The law is now near-identical to March. I think the mentality is different, though - many other things closed because they thought they should or were scared - to get the same effect now the law will need to be tighter, we'll basically need to legislate to a similar level as Christmas Day.
I know computing staff in many institutions and last term many staff were still expected to run lab classes face to face, unless their risk measure was too high. One institution didn't seem to have any risk measure (either a major H&S risk failure or terrible H&S communication). This term I only have a few communications but no one so far seems to know exactly what is going to happen yet. A recent exPhD student of mine has just been made a permanent SL and says although its hard work right now, with little time for research, he feels he is making a real difference with students whom the system has let down (in academic and general support areas), which was some genuine good news.
Surprising that computing not covered by "work from home if you can work from home".
Just me paraphrasing what Sturgeon is saying today but it's very unequivocal - Universities teaching online only for overwhelming majority of students with exceptions for student nurses and similar. Students don't travel back to campus accommodation, learn online from parental home for majority of students.
I would agree that is bizarre. Half the IT industry now mostly works from home, a university definitely can.
> I would agree that is bizarre. Half the IT industry now mostly works from home, a university definitely can.
There are graduates being recruited, inducted into & starting new IT roles without ever being on the premises - and that's for "traditional" corporate employers.
> There are graduates being recruited, inducted into & starting new IT roles without ever being on the premises - and that's for "traditional" corporate employers.

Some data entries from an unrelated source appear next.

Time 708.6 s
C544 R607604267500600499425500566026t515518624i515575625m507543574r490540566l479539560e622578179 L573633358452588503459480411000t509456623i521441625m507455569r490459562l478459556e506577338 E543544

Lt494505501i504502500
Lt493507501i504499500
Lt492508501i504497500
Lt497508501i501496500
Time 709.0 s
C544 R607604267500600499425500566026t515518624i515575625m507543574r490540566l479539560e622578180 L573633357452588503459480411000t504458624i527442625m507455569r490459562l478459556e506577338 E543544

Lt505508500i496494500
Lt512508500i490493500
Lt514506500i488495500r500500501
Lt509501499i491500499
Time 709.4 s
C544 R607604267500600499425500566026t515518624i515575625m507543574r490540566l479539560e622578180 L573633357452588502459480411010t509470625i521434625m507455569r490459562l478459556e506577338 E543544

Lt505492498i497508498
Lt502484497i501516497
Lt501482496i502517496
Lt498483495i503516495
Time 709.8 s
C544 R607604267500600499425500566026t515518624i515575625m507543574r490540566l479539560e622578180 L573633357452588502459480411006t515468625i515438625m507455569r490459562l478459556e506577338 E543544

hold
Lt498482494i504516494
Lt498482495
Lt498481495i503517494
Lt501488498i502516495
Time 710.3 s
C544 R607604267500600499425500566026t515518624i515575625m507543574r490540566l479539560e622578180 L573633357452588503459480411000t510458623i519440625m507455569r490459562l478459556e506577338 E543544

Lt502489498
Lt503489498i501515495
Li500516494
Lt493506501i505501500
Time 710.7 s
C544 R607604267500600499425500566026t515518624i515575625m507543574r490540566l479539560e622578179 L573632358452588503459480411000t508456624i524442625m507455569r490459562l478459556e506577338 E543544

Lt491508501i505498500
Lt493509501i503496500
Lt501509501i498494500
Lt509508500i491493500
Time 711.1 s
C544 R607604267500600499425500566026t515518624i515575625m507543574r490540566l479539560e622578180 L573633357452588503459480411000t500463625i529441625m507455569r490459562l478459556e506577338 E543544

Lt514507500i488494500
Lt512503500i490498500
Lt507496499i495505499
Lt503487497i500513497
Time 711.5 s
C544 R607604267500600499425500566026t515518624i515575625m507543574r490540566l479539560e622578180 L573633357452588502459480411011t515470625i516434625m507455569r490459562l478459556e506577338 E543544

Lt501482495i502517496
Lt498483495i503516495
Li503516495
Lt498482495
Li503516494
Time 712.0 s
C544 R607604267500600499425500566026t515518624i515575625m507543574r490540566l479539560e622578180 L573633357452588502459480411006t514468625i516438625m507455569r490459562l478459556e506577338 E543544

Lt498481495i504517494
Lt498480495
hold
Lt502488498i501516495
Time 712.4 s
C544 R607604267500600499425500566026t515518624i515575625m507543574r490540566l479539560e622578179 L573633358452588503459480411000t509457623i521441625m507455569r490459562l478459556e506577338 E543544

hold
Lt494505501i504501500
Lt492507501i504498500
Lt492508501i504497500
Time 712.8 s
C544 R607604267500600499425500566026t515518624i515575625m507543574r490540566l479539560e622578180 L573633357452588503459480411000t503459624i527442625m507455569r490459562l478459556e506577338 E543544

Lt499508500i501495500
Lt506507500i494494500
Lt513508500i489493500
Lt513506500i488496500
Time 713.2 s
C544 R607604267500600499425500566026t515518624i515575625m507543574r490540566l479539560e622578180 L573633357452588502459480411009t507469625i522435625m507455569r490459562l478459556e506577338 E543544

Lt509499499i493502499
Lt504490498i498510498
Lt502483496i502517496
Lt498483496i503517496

Yep, we've absolutely done that. Though many of them have chosen to live in London and go into the office for reasons of sociability, that is obviously easy to pause while all this is going on.
Added bonus: our entire infrastructure is cloud-based, so not only can you work anywhere, you can work on any device with a browser, too.
I think you are completely right but prior to the start of last term some VCs were promising some direct face-to-face teaching in all subjects (not just STEM) and most of those went ahead despite soaring infection rates and major H&S staff complaints. This term in computing I can't say as I've not been in touch with most of my contacts yet and in the few where I have all class contact is on pause for now.